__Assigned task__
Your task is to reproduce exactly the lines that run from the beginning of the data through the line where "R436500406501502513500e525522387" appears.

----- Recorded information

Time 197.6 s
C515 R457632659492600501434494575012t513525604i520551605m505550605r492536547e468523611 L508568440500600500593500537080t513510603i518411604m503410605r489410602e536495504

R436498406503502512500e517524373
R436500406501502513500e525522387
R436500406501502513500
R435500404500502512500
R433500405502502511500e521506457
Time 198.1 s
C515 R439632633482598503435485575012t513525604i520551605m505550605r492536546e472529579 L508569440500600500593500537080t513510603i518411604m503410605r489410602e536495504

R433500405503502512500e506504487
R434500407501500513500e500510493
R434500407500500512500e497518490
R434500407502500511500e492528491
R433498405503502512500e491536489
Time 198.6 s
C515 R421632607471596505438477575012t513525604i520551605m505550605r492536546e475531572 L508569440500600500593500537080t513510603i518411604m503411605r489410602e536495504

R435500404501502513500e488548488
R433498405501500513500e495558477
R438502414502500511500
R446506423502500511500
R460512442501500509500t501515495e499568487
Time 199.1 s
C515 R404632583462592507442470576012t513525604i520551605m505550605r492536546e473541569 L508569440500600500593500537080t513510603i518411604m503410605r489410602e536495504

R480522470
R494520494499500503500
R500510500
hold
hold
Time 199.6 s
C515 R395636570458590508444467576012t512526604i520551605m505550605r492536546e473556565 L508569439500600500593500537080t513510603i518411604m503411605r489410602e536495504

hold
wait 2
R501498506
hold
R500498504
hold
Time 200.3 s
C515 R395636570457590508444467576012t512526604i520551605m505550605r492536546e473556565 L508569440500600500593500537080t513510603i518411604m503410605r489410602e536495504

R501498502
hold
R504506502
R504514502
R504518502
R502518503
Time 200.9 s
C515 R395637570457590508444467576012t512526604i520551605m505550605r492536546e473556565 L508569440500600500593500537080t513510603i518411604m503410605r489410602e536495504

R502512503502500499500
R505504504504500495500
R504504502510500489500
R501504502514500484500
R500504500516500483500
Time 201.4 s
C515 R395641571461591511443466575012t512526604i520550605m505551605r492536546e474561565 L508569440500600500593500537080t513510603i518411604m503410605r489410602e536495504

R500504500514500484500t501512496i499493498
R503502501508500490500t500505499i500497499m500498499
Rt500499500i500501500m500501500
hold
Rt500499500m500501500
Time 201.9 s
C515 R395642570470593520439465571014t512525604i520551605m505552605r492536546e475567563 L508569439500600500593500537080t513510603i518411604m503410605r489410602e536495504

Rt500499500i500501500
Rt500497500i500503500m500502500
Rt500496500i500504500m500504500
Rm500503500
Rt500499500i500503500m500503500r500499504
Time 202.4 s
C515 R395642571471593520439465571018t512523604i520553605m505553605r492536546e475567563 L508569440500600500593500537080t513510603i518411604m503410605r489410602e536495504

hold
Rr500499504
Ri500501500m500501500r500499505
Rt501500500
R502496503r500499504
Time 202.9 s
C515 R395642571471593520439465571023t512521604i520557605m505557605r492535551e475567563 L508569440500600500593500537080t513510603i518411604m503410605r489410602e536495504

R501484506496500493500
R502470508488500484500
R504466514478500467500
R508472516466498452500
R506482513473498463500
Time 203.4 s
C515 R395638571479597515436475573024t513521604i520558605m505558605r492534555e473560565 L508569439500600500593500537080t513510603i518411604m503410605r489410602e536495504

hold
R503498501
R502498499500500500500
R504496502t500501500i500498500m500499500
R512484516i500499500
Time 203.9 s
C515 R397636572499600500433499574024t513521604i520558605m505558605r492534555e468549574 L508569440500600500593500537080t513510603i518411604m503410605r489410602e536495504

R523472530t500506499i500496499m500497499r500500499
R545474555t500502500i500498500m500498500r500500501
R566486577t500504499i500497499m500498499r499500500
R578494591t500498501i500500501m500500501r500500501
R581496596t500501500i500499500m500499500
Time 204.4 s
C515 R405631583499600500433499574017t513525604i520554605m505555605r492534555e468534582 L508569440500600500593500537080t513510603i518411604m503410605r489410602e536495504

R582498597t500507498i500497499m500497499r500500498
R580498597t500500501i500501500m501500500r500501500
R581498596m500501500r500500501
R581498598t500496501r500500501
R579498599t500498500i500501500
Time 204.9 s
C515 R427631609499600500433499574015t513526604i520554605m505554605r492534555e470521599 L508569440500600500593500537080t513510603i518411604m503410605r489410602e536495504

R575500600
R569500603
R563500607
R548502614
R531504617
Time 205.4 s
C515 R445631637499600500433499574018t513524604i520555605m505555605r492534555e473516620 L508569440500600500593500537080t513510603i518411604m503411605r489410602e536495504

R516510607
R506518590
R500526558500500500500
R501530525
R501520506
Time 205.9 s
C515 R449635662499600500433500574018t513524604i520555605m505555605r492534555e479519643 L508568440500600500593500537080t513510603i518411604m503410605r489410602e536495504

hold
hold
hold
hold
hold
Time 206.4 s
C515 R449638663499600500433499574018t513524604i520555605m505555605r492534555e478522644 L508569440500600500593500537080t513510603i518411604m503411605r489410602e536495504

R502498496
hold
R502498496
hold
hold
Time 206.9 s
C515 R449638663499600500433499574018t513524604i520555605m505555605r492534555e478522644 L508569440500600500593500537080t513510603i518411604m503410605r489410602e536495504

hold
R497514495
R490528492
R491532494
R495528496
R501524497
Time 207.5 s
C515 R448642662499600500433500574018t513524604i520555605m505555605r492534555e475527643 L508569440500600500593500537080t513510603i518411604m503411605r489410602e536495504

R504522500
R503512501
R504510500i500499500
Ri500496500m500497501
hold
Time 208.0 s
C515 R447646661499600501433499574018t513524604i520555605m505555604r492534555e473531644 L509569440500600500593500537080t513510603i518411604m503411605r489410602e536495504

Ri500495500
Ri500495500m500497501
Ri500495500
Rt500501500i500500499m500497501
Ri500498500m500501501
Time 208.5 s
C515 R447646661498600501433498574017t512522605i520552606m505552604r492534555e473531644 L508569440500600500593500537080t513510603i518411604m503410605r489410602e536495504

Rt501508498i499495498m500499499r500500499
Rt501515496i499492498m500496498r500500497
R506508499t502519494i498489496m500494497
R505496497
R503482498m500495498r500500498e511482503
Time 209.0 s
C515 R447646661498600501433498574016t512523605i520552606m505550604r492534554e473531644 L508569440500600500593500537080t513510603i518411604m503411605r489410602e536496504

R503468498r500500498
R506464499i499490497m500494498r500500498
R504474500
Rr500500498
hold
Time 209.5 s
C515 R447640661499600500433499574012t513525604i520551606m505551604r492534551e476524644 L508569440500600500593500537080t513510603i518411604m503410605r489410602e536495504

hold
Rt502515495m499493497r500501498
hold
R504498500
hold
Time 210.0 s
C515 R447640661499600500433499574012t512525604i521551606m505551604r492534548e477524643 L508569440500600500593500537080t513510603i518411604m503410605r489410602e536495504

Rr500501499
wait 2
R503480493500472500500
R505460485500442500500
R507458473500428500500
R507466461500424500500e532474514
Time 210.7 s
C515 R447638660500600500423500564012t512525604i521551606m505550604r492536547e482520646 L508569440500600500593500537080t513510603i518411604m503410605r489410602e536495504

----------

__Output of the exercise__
Time 197.6 s
C515 R457632659492600501434494575012t513525604i520551605m505550605r492536547e468523611 L508568440500600500593500537080t513510603i518411604m503410605r489410602e536495504

R436498406503502512500e517524373
R436500406501502513500e525522387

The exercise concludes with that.